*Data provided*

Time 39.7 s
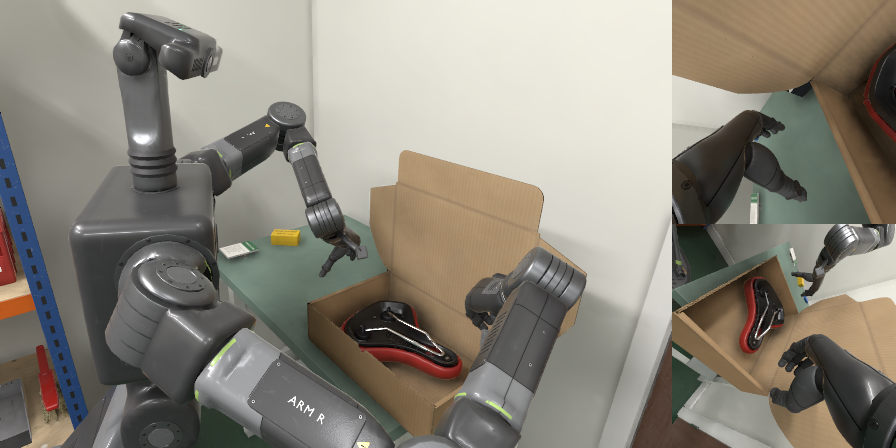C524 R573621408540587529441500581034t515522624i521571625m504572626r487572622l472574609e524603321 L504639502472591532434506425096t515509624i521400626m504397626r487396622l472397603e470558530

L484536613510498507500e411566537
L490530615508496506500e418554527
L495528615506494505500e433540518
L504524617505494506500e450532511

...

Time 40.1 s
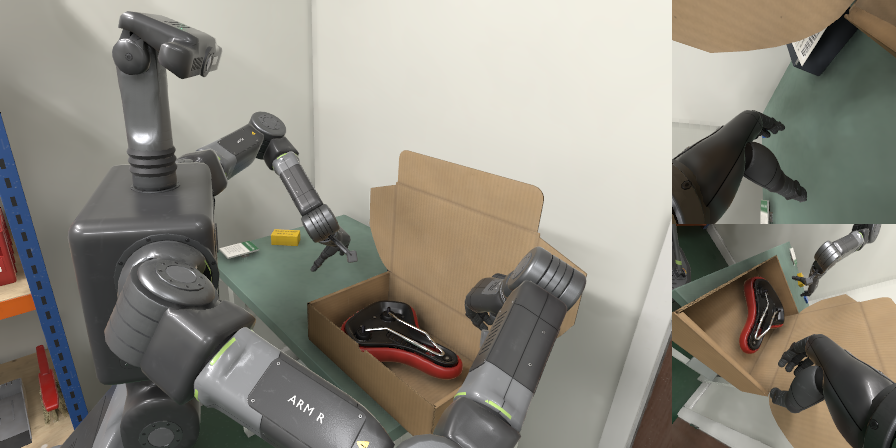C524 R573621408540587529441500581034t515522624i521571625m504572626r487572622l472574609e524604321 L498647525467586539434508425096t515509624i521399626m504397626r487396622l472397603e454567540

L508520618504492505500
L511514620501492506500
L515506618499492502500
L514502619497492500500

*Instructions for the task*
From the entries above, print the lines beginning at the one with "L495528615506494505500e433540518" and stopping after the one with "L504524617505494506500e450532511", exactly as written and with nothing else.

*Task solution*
L495528615506494505500e433540518
L504524617505494506500e450532511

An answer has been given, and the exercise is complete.